LETTER REQUESTING SPEECH AND ASSISTIVE TECHNOLOGY EVALUATIONS

PARENTS NAME

ADDRESS

CITY, STATE ZIP CODE

TELEPHONE NUMBER

Date

(Name of Special Education Director)

(Name of School District)

(Address of School)

Dear (Name of Special Education Director):

We, are the parents of student’s name, and we believe he/she may have an unidentified disability. Student’s name has been diagnosed with [insert diagnosis]. We have observed that he/she has experienced a loss of his/her ability to make voluntary movements and/or to use speech meaningfully. The following difficulties support our concern that there may be another unidentified disability. Student’s name is unable to tell someone what she wants and needs; he/she cannot share information with someone; Student’s name is unable to establish social closeness with peers; and he/she is unable to use social etiquette or manners.
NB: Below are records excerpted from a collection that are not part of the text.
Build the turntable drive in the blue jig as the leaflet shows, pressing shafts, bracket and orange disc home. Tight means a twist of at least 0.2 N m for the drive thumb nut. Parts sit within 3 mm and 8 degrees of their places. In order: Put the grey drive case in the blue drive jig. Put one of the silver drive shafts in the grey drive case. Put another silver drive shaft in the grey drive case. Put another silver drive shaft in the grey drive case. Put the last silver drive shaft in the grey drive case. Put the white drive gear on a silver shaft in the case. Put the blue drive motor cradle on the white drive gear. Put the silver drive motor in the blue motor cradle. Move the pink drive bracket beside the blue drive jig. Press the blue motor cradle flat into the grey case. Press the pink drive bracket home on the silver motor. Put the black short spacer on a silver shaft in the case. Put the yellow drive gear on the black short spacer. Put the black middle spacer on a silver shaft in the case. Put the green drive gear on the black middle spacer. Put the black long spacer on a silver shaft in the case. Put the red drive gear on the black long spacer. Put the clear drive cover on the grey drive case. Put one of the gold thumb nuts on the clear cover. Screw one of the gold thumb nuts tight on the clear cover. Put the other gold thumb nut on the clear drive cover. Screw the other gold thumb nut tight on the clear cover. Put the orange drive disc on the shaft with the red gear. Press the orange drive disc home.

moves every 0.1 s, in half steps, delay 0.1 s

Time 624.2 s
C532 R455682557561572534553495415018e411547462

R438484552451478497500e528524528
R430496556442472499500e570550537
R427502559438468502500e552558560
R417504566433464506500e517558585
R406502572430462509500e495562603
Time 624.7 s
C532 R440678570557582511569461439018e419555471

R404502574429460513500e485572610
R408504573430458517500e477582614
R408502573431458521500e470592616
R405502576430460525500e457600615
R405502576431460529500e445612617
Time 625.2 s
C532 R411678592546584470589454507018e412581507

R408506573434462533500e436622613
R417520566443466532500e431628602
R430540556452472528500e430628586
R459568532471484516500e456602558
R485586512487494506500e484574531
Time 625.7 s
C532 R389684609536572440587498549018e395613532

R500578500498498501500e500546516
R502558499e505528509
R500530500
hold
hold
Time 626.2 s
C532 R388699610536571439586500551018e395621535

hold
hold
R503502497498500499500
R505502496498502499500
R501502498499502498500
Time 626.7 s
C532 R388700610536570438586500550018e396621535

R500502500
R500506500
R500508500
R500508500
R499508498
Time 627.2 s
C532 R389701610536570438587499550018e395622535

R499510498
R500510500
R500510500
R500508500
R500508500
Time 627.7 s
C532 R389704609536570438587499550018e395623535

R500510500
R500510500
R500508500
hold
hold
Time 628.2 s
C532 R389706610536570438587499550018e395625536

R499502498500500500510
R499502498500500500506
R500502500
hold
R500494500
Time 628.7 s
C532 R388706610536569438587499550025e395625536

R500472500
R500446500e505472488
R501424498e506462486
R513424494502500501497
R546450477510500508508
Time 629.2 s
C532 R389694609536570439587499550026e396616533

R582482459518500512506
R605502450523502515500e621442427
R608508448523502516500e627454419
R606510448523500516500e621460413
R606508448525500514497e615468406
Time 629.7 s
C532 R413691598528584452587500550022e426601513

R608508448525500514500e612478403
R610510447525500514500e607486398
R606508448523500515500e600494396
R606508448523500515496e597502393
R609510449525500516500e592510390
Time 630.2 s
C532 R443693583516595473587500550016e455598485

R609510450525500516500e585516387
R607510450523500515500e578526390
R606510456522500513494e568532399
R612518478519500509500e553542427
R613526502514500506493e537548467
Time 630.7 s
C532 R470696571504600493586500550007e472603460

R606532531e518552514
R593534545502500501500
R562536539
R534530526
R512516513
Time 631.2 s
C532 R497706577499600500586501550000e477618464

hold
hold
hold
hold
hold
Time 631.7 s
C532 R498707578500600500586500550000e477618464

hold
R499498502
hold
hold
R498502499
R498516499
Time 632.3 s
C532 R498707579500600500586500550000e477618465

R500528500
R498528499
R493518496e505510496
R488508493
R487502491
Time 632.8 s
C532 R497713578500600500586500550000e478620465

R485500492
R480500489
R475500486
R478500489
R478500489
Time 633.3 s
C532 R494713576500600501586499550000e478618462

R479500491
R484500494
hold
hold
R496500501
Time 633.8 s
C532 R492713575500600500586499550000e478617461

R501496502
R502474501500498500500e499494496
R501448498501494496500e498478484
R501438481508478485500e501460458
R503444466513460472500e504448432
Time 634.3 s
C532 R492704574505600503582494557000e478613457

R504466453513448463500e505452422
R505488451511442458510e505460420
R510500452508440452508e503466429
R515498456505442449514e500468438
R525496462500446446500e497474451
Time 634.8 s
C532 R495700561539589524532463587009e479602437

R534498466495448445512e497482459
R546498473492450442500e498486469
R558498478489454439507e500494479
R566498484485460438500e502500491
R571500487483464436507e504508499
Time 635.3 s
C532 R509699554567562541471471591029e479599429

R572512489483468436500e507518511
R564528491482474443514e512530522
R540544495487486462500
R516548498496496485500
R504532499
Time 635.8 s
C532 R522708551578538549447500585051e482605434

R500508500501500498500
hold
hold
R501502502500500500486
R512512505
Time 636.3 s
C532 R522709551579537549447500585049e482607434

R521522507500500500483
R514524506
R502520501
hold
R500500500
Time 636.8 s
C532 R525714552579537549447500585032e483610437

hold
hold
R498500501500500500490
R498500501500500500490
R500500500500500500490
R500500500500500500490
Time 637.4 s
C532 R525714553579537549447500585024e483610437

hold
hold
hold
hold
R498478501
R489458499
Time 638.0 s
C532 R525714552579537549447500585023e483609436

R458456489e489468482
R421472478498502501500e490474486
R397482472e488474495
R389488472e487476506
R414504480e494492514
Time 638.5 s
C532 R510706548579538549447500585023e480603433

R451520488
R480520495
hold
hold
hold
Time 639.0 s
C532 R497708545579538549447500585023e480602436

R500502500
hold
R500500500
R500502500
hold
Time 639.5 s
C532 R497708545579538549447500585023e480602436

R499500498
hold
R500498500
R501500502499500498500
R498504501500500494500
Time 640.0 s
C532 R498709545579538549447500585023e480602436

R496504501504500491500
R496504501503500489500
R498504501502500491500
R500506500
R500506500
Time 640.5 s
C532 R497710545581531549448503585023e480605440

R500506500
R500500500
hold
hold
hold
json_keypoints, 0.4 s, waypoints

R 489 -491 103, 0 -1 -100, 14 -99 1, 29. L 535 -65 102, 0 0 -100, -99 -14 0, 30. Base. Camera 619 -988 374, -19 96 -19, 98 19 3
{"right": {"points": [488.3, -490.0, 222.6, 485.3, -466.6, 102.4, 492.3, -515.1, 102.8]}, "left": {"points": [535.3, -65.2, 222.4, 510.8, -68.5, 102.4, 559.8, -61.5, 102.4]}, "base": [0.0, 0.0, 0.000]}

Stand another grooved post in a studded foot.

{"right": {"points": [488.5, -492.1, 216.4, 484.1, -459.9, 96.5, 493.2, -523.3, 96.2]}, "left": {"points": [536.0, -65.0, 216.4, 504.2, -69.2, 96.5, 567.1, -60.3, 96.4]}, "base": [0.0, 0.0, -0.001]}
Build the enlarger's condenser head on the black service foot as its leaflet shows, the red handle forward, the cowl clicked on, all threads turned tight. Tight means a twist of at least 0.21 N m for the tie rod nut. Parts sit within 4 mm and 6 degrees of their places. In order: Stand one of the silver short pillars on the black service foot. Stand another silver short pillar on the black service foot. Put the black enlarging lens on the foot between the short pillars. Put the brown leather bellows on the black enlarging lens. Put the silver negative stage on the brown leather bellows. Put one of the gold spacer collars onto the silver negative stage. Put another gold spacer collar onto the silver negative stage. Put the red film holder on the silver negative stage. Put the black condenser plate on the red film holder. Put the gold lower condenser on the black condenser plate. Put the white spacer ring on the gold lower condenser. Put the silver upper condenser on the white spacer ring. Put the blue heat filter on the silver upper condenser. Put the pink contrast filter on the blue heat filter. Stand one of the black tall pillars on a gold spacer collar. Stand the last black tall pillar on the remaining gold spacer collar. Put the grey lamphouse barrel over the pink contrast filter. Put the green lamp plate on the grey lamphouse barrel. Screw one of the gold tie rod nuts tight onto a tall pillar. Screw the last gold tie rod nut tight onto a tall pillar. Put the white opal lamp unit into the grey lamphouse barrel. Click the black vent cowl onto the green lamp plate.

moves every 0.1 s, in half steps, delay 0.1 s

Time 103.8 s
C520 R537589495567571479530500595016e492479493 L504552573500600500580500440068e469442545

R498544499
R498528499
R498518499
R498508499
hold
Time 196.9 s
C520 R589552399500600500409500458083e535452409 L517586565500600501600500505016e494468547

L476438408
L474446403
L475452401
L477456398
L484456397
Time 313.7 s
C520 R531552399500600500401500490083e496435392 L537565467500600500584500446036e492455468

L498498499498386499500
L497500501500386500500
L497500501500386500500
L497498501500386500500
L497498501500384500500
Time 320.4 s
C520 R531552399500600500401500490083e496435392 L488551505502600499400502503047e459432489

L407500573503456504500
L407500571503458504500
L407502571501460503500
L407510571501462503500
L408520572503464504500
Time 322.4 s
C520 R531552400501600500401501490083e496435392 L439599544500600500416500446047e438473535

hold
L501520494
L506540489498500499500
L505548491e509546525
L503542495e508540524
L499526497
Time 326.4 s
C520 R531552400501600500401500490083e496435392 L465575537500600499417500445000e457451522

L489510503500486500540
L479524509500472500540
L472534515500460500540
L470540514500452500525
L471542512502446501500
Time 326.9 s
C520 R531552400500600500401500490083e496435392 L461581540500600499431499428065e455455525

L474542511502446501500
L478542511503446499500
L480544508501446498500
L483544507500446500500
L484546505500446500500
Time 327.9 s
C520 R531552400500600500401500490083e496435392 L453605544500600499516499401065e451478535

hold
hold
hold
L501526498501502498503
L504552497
“If you want to know what it is like to be unable to speak, there is a way. Go to a party and don’t talk. Play mute. Use your hands if you wish, but don’t use paper of pencil. Paper and pencil are not always handy for a mute person. Here is what you will find: people talking, talking behind, beside, around, over, through, and even for you; but never with you. You are ignored until finally you feel like a piece of furniture”.

Rick Creech

(A person with severe communication disabilities)

We are requesting a complete communication and Assistive Technology Evaluation. Please schedule these evaluations in compliance with the Individuals with Disabilities Education Act [IDEA] and Section 504 of the Rehabilitation Act of 1973. Please consider this letter my consent to evaluate student’s name for special education and related services. Obviously, student’s name, the school district and we will feel much better once we have an understanding of what student’s name needs, so we would appreciate it if you would schedule the evaluations as quickly as possible. Please call us at home to arrange times and places. I will need copies of all evaluations at least 3 school days before the IEP Team meeting. I will advise you of my IEP Team availability dates by separate letter.

Thank you for giving this letter your immediate attention. We will work with you to address and achieve student’s name educational goals.